The crisis in the Northern Territory was largely centred on remote communities, driven by severe household overcrowding and high rates of rough sleeping, Aboriginal Housing NT chair Alan Mole said.

Addressing the Aboriginal Housing and Homelands Conference in Darwin on Wednesday, Mole said the NT had the highest rates of homelessness in Australia, about 12 times the national average.

Indigenous people comprised 87 per cent of the homeless population in the territory.

“Aboriginal people in the NT were living in conditions that would not be acceptable anywhere else,” Mole said, with children in some cases living in abject poverty.

“No parent wishes their children to live in these conditions, but why are we forced to accept these conditions?”

Governments were well aware of the situation, a result of neglect over decades, with an absence of new housing on Aboriginal homelands for over a decade, Mole said.

“We are in a housing crisis here in the Northern Territory.”

Speakers at the conference have detailed how overcrowded dwellings and substandard housing infrastructure actively prevent children from being able to study, sleep properly, or attend school regularly, making housing a fundamental prerequisite for successful education.

With multiple generations often living in a single dwelling, children lack a quiet space to do their schoolwork, leading to lower attendance and engagement.

Numerous reviews have raised concerns about funding inequities and the running down of remote homelands schools, with families noting that children often feel safer and learn better at smaller, culturally grounded homeland facilities.

Mole said when things went wrong, Aboriginal community agencies were often blamed, shamed, discredited and “used as a football for cheap political point-scoring”.

But Aboriginal community groups were still the best to deliver, he said, calling on the public sector to work as equals with Indigenous agencies to provide good housing. 

“We are still here, our people are not going anywhere,” he said.

The conference observed a minute’s silence for five-year-old Kumanjayi Little Baby who was allegedly murdered near a town camp in Alice Springs on April 25.

The case has highlighted substandard housing and living conditions at town camps in Alice Springs and remote communities. 

Prime Minister Anthony Albanese visited the girl’s grieving family in Alice Springs on Wednesday and later told reporters the Federal Government was investing in remote housing.

“Clearly, the Northern Territory Government have had responsibility since 2012 for the town camps,” he said. 

“Clearly, there’s a need to do better, to make sure that the living conditions are improved.”

In the wake of Kumanjayi Little Baby’s death, the NT Government has stood down three “highly skilled and highly committed” child protection staffers,  an external review into how her case was handled, launched a child protection review and proposed legislative changes which it says will prioritise safety “above all other considerations”.

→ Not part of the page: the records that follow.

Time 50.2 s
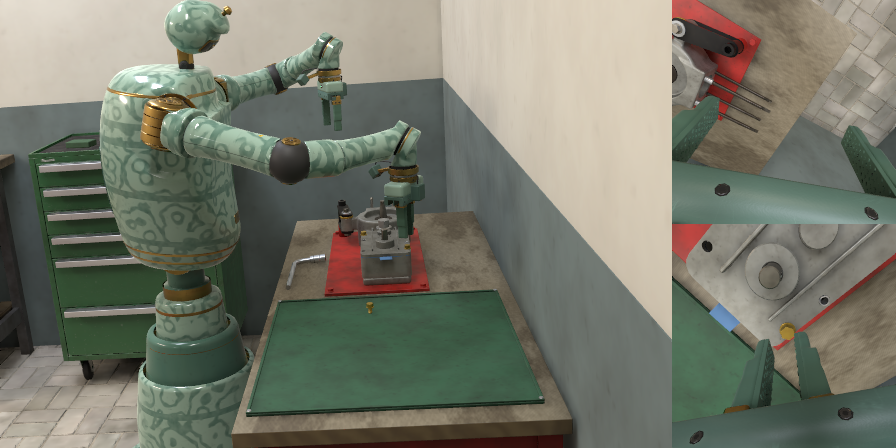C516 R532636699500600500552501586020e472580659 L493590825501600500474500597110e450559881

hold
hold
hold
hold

However, several Aboriginal legal and community organisations have criticised the Government’s proposed response, warning it would increase intervention without addressing root causes.

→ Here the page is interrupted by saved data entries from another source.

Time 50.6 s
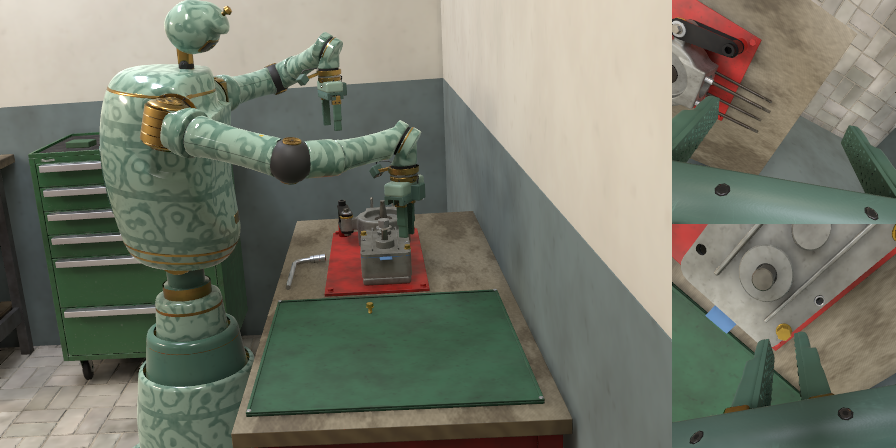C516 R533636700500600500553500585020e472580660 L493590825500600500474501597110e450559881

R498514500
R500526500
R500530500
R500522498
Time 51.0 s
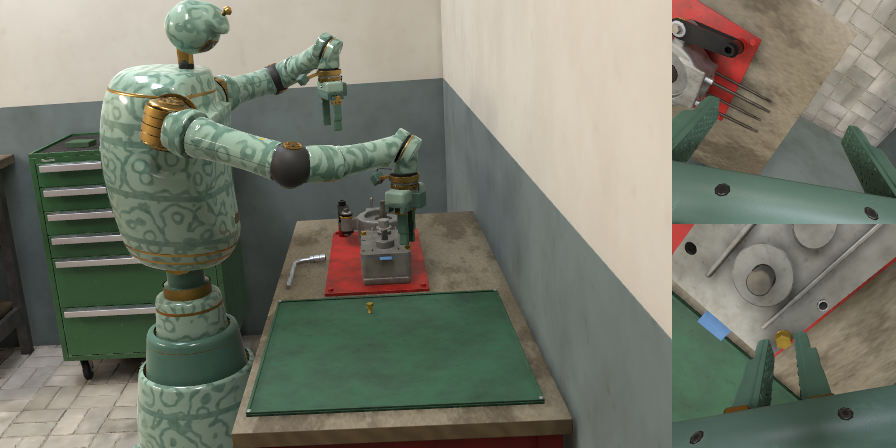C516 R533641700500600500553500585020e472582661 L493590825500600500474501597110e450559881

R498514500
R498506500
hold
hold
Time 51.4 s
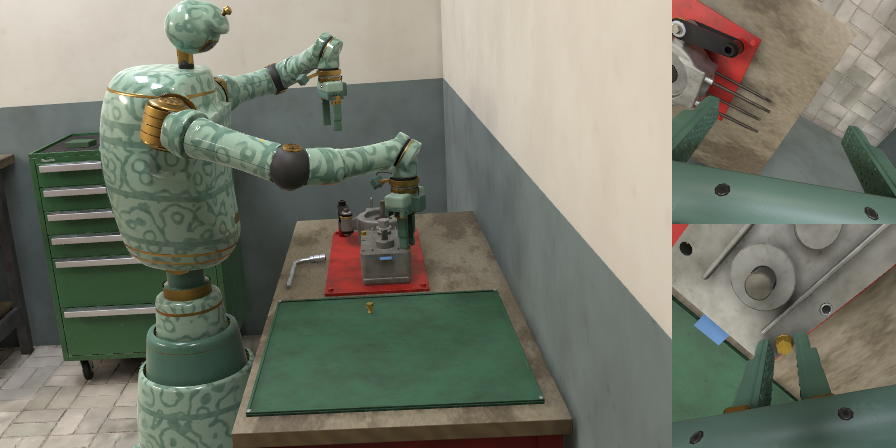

Former and current child protection workers expressed concern over ‘knee-jerk’ staff suspensions and legislative changes they say could weaken the Aboriginal Child Placement Principle. 

“Housing, corrections, domestic and family violence, education, employment, health and community services all bleed into the complexity of these situations and the lives of the families and children we work with,” a former senior child protection worker in Alice Springs told the ABC last week.

“Standing down three workers changes nothing if the underlying systems remain the same and everyone points fingers at individuals who have no power to change the system they work in.”

In a keynote address to the housing conference, independent senator Lidia Thorpe accused the NT Government of racism and launching a “direct assault” on First Nations people with its policies. 

Inadequate, overcrowded, unsafe and insecure housing was at the root of so many problems Indigenous people were experiencing, the senator said.

“It leads to preventable disease, lower life expectancy, higher absentee levels in schools and limited job opportunities, just to name a few,” she said.

“It intentionally leads to further criminalisation and more child removals.”

First Nations people were being denied the housing support and services they were entitled to as a basic human right, Senator Thorpe said.

Hosted by Aboriginal Housing NT, the two-day conference has brought together Aboriginal organisations, housing providers, community leaders, legal experts, researchers and government representatives under the theme “Aboriginal housing in Aboriginal hands”.

The conference program has included sessions tackling homelessness, remote housing delivery, climate resilience, homelands policy, overcrowding and Aboriginal led housing solutions.